Final Note For Obsessives

The above tests suggest using different sources for hitting performance, hitting playing time, pitching performance, and pitching playing time.  For every 9 of you who think that’s insane, there is one of you who is thinking something like, “Only one source for hitting performance?  That’s crazy.  I average together 3 hitting sources and 3 pitching sources!”  I hear you.  I historically average together 2-3 sources for performance rates and started averaging 2 playing time sources starting this past year.
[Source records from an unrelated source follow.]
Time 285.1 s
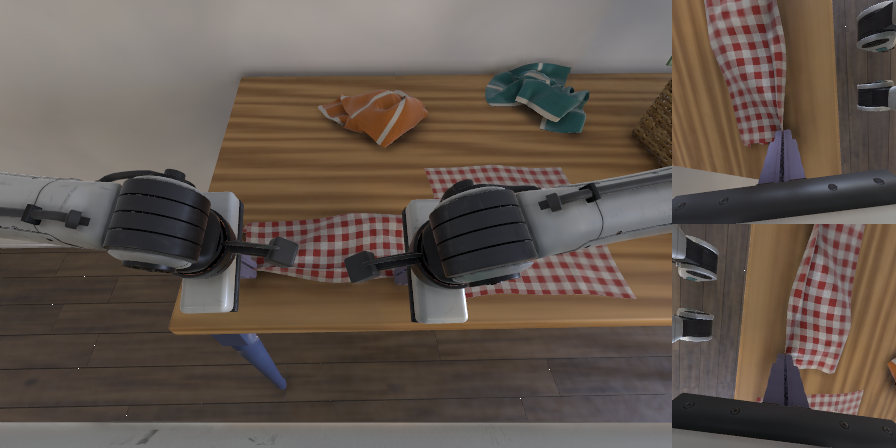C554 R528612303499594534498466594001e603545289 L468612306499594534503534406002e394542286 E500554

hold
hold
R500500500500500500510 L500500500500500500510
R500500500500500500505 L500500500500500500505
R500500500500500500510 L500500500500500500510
Theoretically, I can determine the best combination of sources for 2012 through a regression test.  For instance, the ideal formula for combining 2012 Steamer + ZiPS hitter projections (based on comparing actual vs. projected RCL team values) is:  8.284098+.377763*Steamer + .642084*ZiPS.  That results in a 42.6% correlation whereas using Steamer alone was at 41.7% and ZiPS was at 41.5% (see Test #2).  You could go even further and determine the best formula for every stat category and…
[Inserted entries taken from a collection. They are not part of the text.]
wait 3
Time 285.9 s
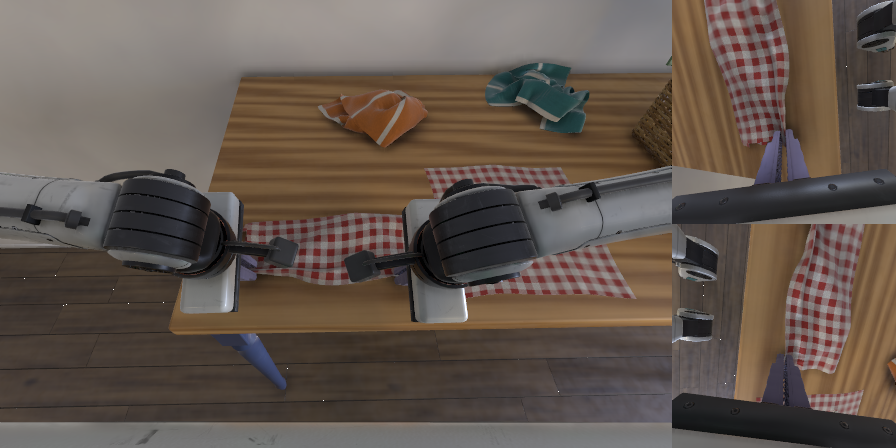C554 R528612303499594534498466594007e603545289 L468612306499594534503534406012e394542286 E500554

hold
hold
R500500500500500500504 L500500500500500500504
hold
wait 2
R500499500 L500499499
Yeah, that’s a crazy person path that I am not going down.  Not only is it a case of diminishing gains but it is highly doubtful that the regression formula for 2012 will magically work in 2013.
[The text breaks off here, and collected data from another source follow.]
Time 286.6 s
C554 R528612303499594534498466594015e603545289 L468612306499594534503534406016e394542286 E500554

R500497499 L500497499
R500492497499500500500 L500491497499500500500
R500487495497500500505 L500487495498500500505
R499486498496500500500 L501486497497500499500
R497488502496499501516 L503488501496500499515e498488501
So here are the results from a simpler test that just averages two top sources for Tests #2 and #3 to see if there are any benefits to averaging two sources:

  • Hitting Performance:  CAIRO – 42%, Steamer – 41.7%, CAIRO/Steamer – 42.5%
  • Hitting Playing Time:  Baseball Prospectus – 52.6%, Fantistics 51.6%, BP/Fantistics 53.4%
  • Pitching Performance (ignoring Save pts) – CAIRO – 23.4%, Steamer 23.9%, CAIRO/Steamer 24.6%
  • Pitching Playing Time (ignoring Save pts) – Baseball Prospectus – 51.1%, Fantistics – 51.1%, BP/Fantistics 51.6%

In all four cases, the averaged estimate increased about a percentage point.  So there does appear to be some benefit to averaging two sources – as long as those sources both performed well.  For instance, in 2012, I used 67% Steamer, 33% ZiPS for my Point Shares pitching performance and ended up with a 51.8% correlation whereas just using Steamer would’ve netted 52.8% (ZiPS was at 45.9%).

I did not do any tests on averaging 3+ systems but I would guess that it would just as likely hurt accuracy as it would help accuracy.